Within this cluster of period costume drama movies,
Tea with Mussolini
is the first of a European trilogy – the others are
The Last September
and
My House in Umbria –
set in Italy and Ireland, all of some literary pedigree (with screenplays by John Mortimer, John Banville and Hugh Whitemore), all enacted against a backdrop of political upheaval and personal tragedy. It is Maggie, as Lady Hester Random, widow of the former British ambassador to Italy, who really does take tea with Mussolini (seizing the teapot she enquires of the dictator, ‘Shall I be mother?’) in Rome, where she has gone, on behalf of her group of lady ex-pats, the Scorpioni, living in Florence, to protest about his Blackshirts rioting on the streets and disrupting their café afternoons. But, like Jean Brodie, Lady Hester is a big fan of Mussolini, and is convinced she can talk him round. Instead, she and her Florentine friends face disillusion, even though they stay put throughout the subsequent war, right up to their liberation by the allied forces among the Tuscan towers of San Gimignano. One of those liberating Scots officers was played by Chris Larkin (just slightly more than that cough and a spit in his first film appearance as a swaddled baby in
Hot Millions
); another was given very short shrift when encouraging Lady Hester to move right along: ‘Do be quiet, Major, whoever you are …’ By now, the plot has diverged into a thriller of sorts as the grown-up boy (a stand-in for Zeffirelli himself, whose autobiography is the source of Mortimer’s screenplay) is caught up in a side-story of embezzlement, romance and betrayal with one of the other Scorpioni, a wealthy American socialite, Elsa, played by the singer Cher.
The Zeffirelli surrogate, Luca Innocente, the illegitimate son of an Italian businessman and his deceased dressmaker mother, has been virtually adopted by another of the Scorpioni, Joan Plowright’s Mary Wallace, while another of the group, Judi Dench’s Arabella, a dabbling painter and a singer, tells the young lad he should live as an artist and share in the divine plan. The boy is sent away by his father to learn German in Austria, while the storm clouds gather, Italy joins the war against Britain and France, and Lady Hester and Arabella find themselves imprisoned in San Gimignano, where Maggie sets about teaching the guards how to say ‘good night’. The Jews are proscribed, the other ladies – including a surprisingly subdued Lily Tomlin’s lesbian archaeologist – are moved to a hotel, thanks to Elsa’s money. This causes a moment of seismic shock to Maggie’s Lady Hester, as she thought that old Benito himself was footing the bill: ‘We’re creatures from two different worlds,’ she exclaims to Elsa, ‘and we both trusted men who turned out to be bastards.’

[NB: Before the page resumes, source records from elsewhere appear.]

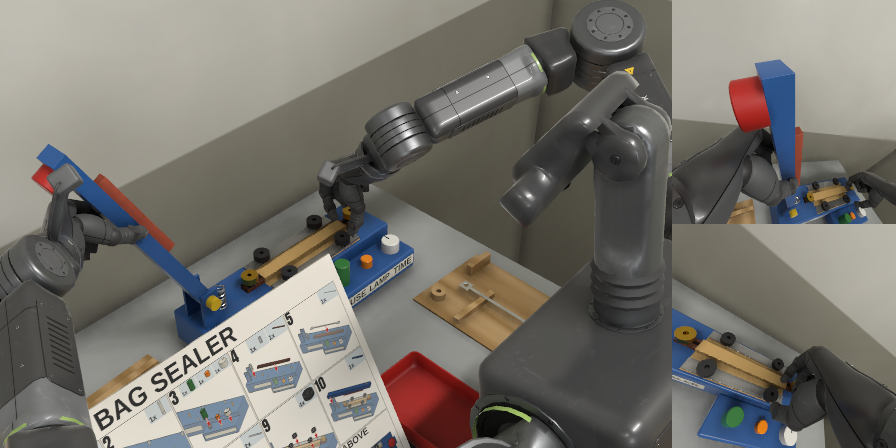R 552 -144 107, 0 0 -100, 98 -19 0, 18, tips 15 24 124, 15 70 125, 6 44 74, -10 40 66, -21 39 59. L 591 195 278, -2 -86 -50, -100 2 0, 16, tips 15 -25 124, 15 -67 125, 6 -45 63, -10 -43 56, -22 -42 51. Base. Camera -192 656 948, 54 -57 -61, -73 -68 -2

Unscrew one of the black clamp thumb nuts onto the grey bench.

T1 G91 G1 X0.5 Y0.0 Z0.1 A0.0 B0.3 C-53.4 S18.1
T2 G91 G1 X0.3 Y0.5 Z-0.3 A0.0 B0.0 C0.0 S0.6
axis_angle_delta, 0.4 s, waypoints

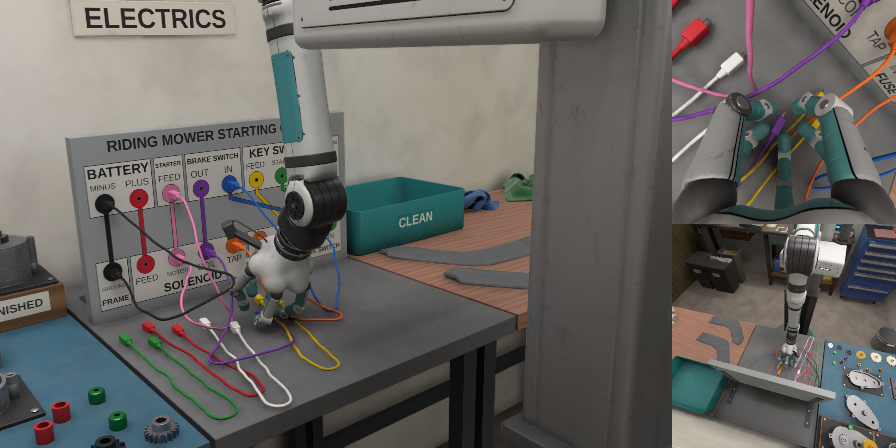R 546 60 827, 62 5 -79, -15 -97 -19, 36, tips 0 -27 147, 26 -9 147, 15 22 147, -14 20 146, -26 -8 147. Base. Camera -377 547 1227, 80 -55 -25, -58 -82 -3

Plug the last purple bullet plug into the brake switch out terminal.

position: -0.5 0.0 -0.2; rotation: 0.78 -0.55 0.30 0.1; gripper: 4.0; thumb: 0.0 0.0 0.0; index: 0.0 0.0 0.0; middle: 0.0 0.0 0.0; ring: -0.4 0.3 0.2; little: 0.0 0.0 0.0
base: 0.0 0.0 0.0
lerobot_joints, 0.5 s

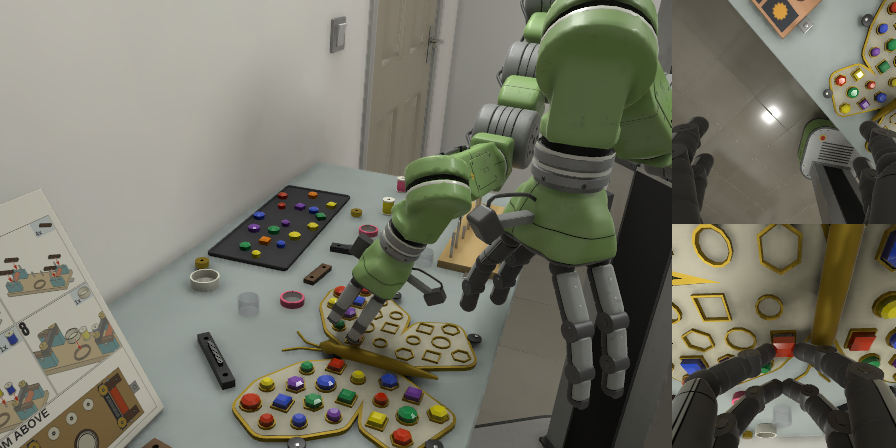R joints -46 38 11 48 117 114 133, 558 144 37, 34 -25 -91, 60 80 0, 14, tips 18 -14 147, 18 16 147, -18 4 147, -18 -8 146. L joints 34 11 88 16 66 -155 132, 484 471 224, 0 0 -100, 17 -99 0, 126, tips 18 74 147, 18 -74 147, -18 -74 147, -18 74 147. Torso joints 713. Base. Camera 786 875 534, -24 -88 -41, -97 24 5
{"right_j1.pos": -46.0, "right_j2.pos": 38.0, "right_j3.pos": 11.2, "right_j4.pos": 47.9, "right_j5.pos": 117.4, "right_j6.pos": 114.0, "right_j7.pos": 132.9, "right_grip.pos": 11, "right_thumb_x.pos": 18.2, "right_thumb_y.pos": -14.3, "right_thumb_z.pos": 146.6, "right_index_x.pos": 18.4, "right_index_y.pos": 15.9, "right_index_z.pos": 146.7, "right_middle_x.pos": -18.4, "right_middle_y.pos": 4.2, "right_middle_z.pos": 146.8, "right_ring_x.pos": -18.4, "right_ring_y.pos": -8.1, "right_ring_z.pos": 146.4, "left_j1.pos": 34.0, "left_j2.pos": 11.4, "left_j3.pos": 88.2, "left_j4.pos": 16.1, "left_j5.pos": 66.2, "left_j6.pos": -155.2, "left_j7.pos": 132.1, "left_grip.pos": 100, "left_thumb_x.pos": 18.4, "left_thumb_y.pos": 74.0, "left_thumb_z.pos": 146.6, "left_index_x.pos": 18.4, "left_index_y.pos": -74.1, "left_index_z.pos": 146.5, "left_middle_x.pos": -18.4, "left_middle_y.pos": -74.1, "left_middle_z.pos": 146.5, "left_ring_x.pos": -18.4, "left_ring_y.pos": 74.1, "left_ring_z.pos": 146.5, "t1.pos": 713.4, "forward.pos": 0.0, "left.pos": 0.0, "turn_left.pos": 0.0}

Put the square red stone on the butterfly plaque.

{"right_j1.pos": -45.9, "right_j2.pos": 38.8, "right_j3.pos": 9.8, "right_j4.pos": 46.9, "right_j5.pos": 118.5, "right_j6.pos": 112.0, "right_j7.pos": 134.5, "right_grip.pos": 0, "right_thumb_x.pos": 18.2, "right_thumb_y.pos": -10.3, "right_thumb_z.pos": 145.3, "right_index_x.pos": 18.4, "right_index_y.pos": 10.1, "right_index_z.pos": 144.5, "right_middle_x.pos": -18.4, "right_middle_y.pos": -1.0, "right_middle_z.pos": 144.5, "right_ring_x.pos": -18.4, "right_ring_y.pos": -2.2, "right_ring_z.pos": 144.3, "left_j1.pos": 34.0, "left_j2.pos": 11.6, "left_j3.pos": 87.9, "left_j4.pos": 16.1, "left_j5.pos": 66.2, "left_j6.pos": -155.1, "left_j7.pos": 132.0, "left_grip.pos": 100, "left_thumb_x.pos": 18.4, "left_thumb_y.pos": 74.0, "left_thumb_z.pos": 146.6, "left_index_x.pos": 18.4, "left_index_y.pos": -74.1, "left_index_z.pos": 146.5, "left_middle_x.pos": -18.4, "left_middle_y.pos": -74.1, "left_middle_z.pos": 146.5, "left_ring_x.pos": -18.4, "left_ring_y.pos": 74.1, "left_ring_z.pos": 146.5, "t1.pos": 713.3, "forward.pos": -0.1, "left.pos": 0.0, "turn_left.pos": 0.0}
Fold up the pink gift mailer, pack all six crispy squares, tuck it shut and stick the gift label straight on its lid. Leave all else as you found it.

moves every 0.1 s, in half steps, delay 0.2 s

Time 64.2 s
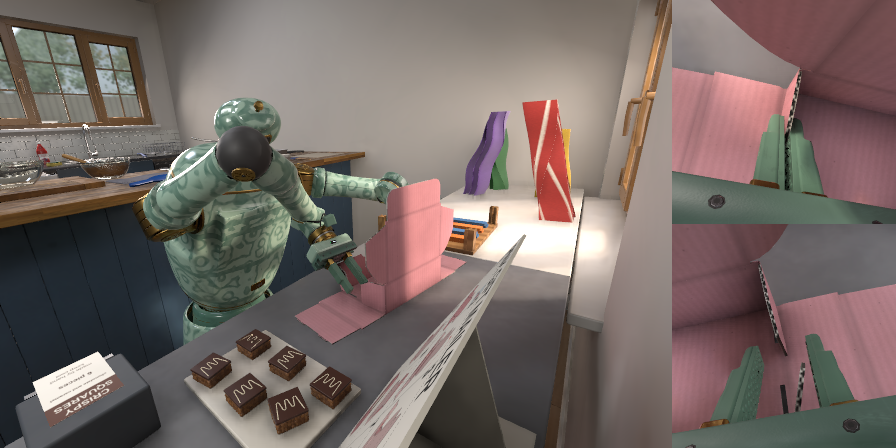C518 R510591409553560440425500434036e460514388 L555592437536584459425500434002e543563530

Elsa’s been shafted, literally and metaphorically, by her lawyer lover, while the trust fund she started for Luca (she was fond of his mother) has found its way into the pockets of the Italian resistance because of his jealousy – he’s fallen in love with his benefactor – and Elsa’s art collection has been commandeered as a putative pawn in her escape plan to Switzerland which, again, Luca knows about. The film is now piling up far too much story for a structure built on anecdote and reminiscence; then again, you could say that Zeffirelli is telling some sort of truth about himself and detonating the film’s first half into a confusion of destiny and infraction in the second. Still, moment by moment, it’s highly entertaining, especially with that curious
galère
of leading ladies (three Brit dames, two American oddballs). It also marked, poignantly, the last screen appearance of Judi Dench’s late husband, Michael Williams, as the British consul.